Fatty acid synthase (FASN) is a key enzyme that polymerizes small molecular carbon units into long-chain fatty acids in the process of fatty acid biosynthesis. It can regulate the synthesis of endogenous fatty acids. Its main product is palmitic acid and is stored in the form of triglycerides. Energy is mainly involved in phospholipid synthesis, cell membrane structure, lung surface active substance production, intracellular signal transduction, and protein acylation. Numerous studies have shown that FASN is not expressed or only slightly expressed in most normal tissues, while its expression is significantly up-regulated in a variety of malignant tumor tissues. FASN-mediated abnormal substance metabolism plays an important role in the occurrence and development of tumors.

Characteristics of FASN

The human FASN gene is located on chromosome 17q25. It is produced by 7512 nucleotides encoding 2504 amino acids. It is a dimer composed of two peptide chains with a molecular weight of 270KD. It has a variety of catalytic functions and is connected in a head-to-tail manner. The formation of a catalytic center includes N-terminal β-keto acyl synthesis, acetyl/malonyl monoacyl transfer and dehydration domains, and C-terminal enol reduction, β-keto acyl reduction domain, acyl carrier protein and thioester domains. The acetyl/malonyl transfer region is involved in the substrate reaction, the β-ketoester acyl synthesis region is produced in the synthesis reaction, and the thioester region is involved in the carbon chain termination reaction.

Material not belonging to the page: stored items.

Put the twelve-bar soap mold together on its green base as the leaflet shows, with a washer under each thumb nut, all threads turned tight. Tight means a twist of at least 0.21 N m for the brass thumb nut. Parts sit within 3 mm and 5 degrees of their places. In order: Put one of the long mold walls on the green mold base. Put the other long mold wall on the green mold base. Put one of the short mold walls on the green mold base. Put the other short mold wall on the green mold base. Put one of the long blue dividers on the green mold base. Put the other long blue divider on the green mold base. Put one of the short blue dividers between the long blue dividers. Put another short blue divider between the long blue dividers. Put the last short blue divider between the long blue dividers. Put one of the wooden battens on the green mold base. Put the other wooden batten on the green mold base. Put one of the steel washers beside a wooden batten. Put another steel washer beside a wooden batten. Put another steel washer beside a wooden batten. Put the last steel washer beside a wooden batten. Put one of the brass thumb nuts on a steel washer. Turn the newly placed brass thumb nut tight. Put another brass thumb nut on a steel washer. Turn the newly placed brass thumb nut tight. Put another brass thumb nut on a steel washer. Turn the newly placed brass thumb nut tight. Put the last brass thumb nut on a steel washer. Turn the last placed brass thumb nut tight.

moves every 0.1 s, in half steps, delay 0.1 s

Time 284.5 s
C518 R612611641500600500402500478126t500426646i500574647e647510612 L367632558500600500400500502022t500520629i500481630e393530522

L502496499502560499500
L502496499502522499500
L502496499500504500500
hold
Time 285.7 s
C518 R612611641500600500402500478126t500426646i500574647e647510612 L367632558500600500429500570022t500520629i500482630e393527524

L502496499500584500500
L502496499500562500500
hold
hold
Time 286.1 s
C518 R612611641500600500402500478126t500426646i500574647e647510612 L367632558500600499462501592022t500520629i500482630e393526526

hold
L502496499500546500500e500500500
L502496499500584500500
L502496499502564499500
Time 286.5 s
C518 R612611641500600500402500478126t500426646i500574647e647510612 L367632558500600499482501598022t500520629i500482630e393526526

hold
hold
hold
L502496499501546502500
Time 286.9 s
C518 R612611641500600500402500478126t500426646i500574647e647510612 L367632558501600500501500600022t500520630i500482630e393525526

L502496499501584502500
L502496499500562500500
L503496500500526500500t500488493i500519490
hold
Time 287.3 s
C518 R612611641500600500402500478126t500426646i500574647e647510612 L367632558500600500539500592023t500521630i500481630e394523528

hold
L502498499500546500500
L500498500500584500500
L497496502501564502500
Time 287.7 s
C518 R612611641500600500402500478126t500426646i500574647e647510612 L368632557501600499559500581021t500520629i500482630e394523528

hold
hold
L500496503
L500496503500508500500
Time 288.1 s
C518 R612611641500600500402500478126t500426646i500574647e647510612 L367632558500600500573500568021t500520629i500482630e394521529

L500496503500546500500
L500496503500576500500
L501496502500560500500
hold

Catalytic Activity of FASN

The main product of FASN is palmitic acid, which stores energy in the form of triglycerides, and participates in the synthesis of phospholipids, cell membrane structure and lung surface active substances, the transformation of intracellular signals, and the acylation of proteins. FASN is the most important enzyme for the synthesis of endogenous fatty acids in higher animals. It is a macromolecular protein complex with 7 enzymatic activities including condensation, transacylation, reduction, and dehydration. Active FASN is formed by two identical subunits connected end to end. The subunits depolymerize and the enzyme activity is lost. The peptide chain of each subunit consists of three domains: domain I is the unit for the substrate to enter the condensation reaction, domain II is the unit for the reduction reaction, and domain III is the unit for the release of synthetic products. In the presence of NADPH, FASN adds two carbon atoms to acetyl CoA and propionyl CoA to synthesize long-chain fatty acids.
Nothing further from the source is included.